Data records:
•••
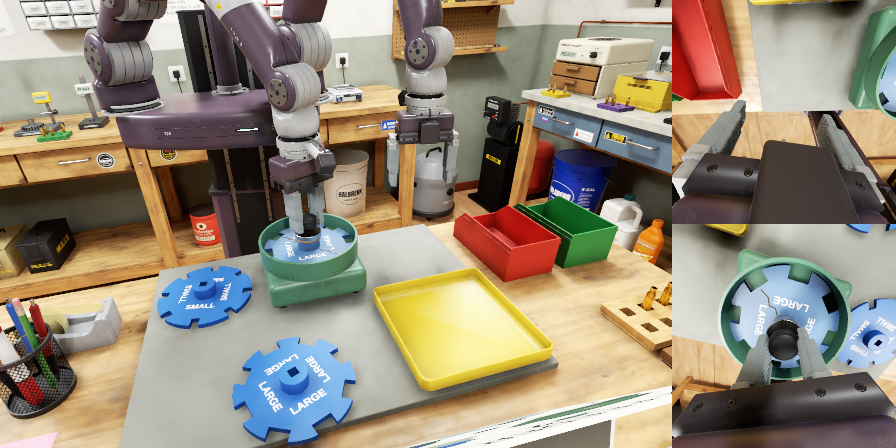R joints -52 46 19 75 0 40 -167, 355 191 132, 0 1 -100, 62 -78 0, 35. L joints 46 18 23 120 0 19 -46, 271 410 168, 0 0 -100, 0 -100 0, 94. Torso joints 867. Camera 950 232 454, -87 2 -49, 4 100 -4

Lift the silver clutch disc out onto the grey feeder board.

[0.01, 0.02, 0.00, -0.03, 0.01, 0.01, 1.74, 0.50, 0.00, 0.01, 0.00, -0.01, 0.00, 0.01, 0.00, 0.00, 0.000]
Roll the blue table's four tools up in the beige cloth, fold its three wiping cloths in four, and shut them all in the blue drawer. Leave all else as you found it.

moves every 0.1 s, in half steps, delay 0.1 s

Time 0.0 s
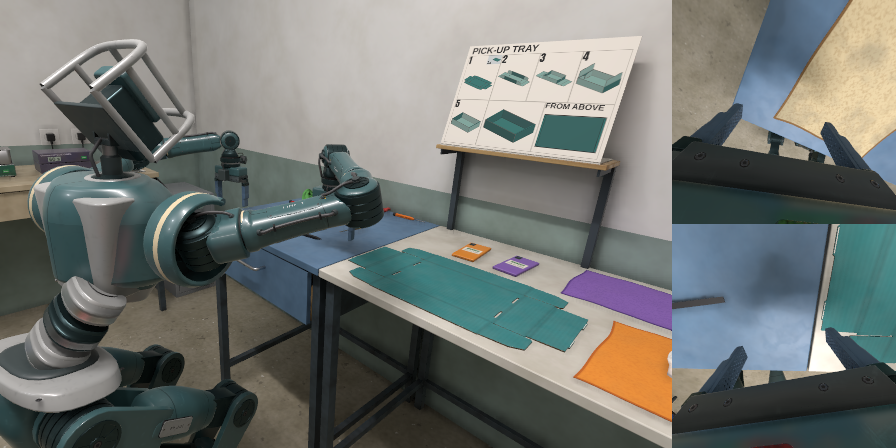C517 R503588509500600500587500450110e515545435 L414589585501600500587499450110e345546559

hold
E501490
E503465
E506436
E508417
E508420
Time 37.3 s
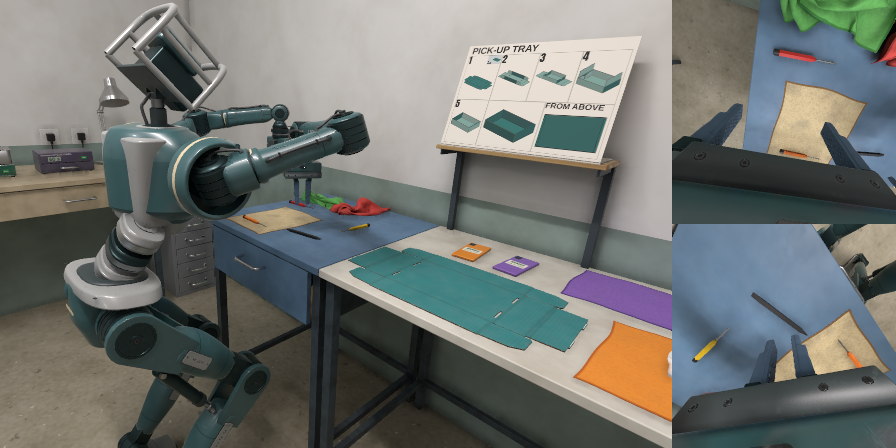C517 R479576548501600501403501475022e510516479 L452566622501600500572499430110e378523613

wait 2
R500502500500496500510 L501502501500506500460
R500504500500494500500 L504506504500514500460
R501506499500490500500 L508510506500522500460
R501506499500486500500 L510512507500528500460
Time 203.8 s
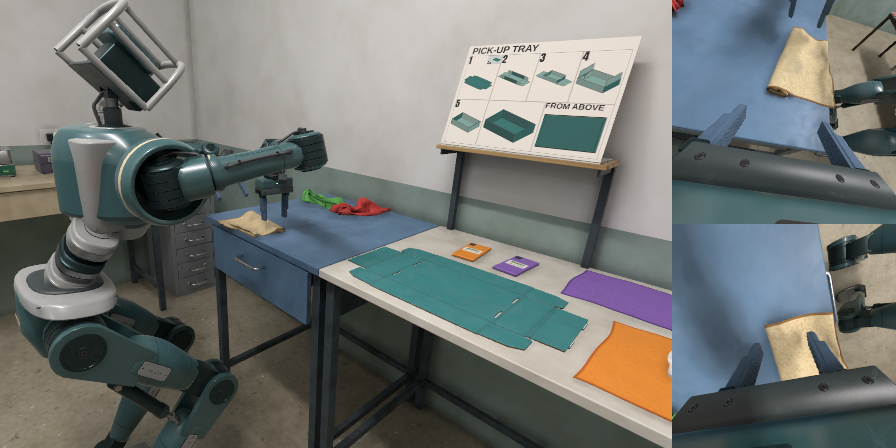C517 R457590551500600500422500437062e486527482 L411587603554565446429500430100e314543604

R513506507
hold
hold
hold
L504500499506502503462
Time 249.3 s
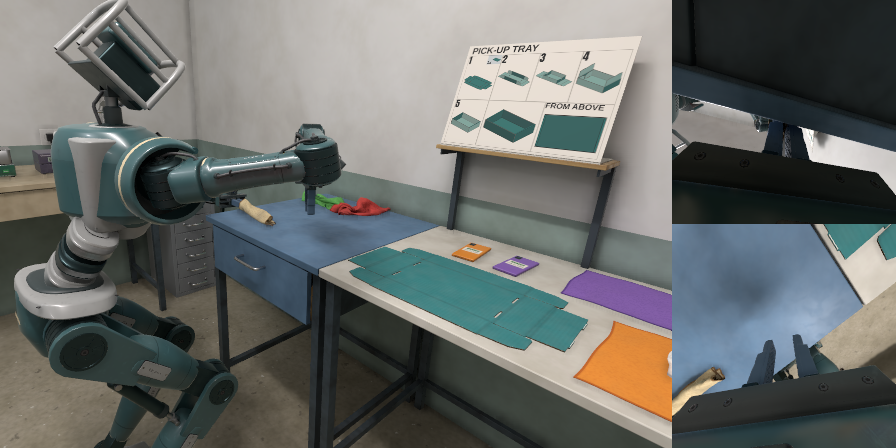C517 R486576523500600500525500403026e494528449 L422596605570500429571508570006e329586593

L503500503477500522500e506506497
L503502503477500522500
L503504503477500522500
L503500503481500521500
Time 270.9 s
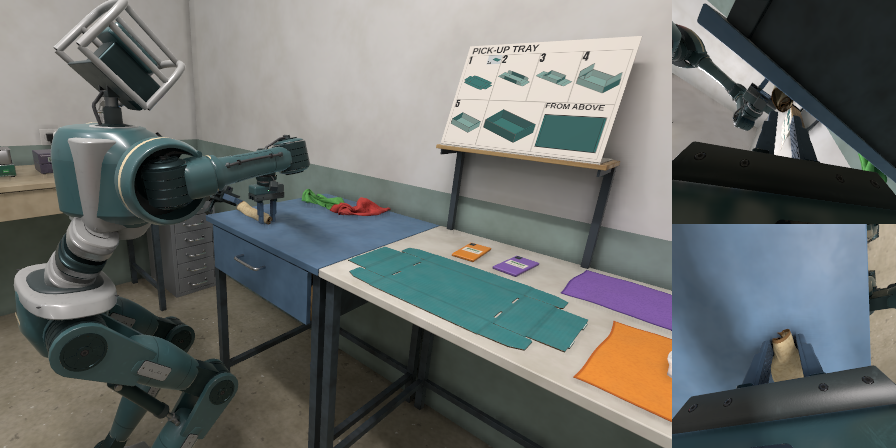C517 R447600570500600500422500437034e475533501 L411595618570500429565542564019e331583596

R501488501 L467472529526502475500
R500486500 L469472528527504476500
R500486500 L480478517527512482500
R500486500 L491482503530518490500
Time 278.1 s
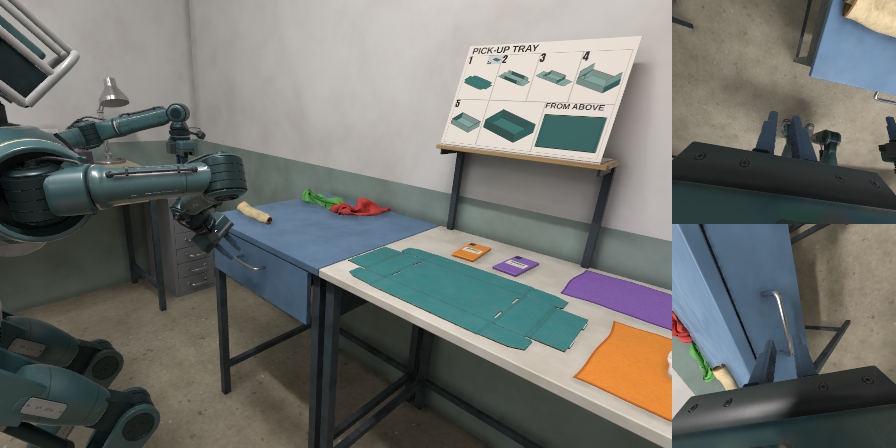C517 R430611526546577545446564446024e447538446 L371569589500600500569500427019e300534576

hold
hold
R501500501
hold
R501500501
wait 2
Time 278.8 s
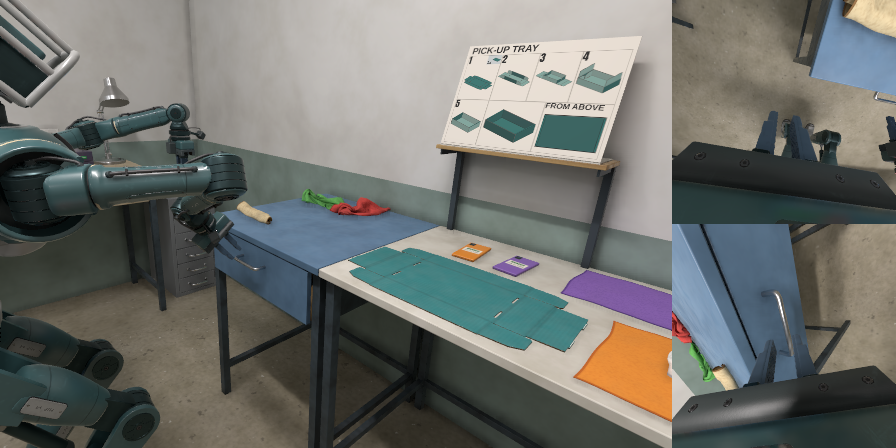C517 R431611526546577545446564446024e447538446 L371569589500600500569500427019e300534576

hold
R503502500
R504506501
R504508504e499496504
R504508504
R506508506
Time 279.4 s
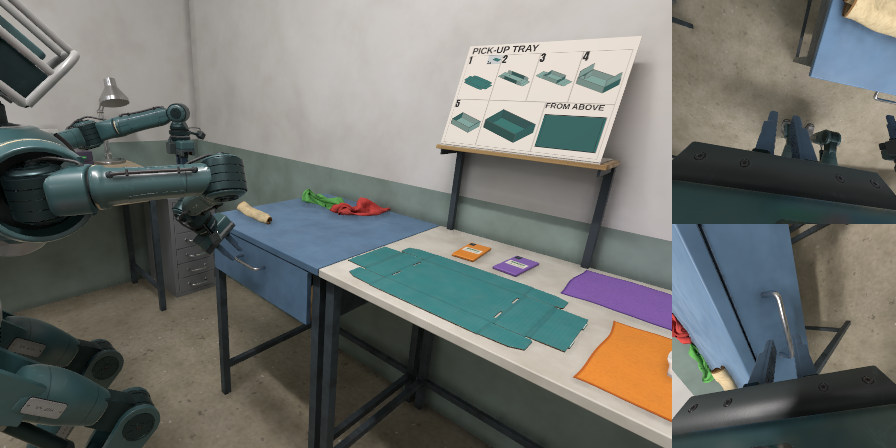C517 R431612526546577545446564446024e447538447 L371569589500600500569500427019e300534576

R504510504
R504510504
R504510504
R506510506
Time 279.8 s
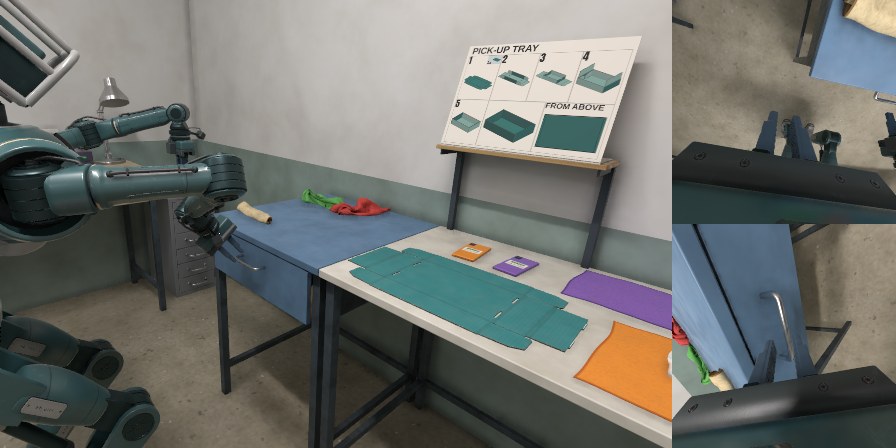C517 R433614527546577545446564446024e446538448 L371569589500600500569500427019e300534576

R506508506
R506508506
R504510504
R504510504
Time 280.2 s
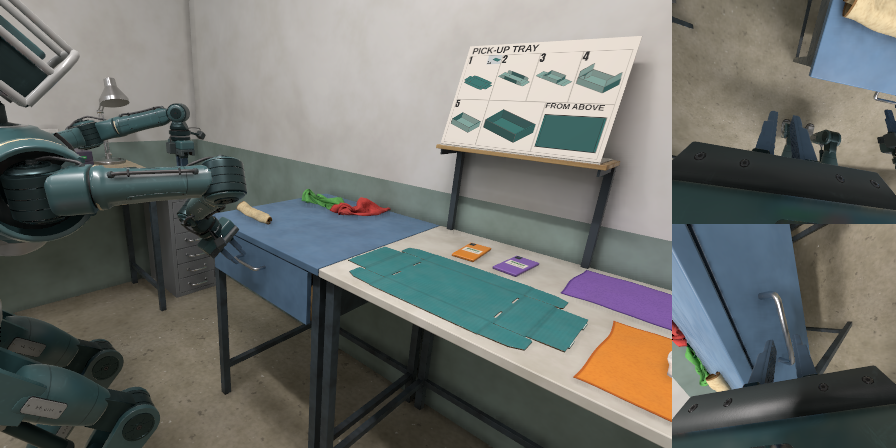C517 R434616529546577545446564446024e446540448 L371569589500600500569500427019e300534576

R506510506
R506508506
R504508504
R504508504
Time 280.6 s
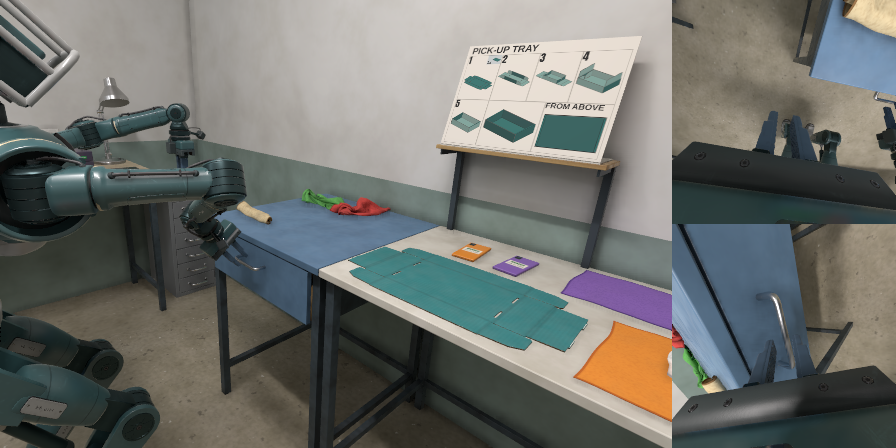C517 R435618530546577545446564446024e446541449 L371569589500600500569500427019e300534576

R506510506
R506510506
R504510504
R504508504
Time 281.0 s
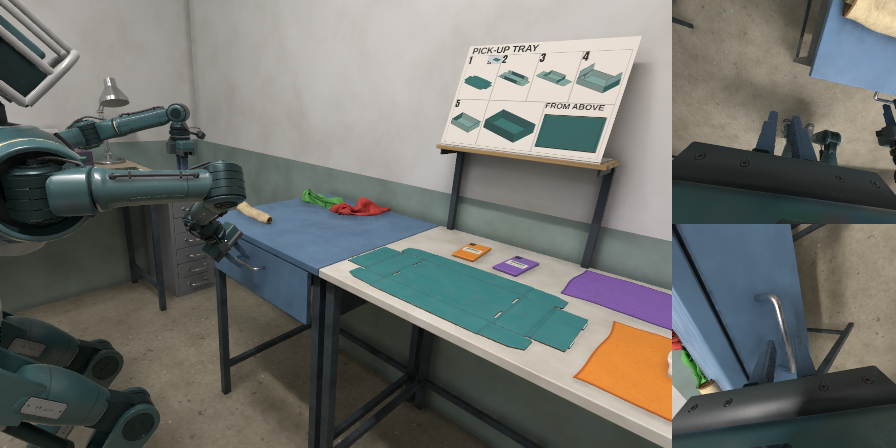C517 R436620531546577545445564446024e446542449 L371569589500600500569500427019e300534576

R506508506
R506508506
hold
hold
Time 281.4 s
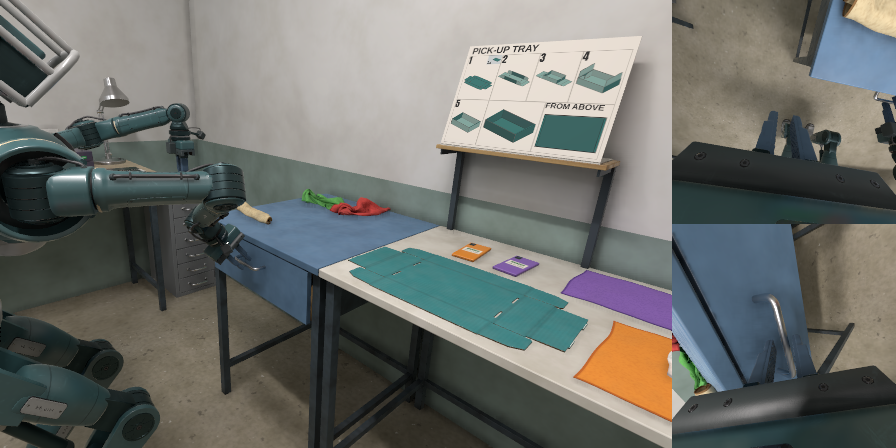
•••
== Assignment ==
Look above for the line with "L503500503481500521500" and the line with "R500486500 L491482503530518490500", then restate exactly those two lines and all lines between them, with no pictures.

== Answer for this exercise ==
L503500503481500521500
Time 270.9 s
C517 R447600570500600500422500437034e475533501 L411595618570500429565542564019e331583596

R501488501 L467472529526502475500
R500486500 L469472528527504476500
R500486500 L480478517527512482500
R500486500 L491482503530518490500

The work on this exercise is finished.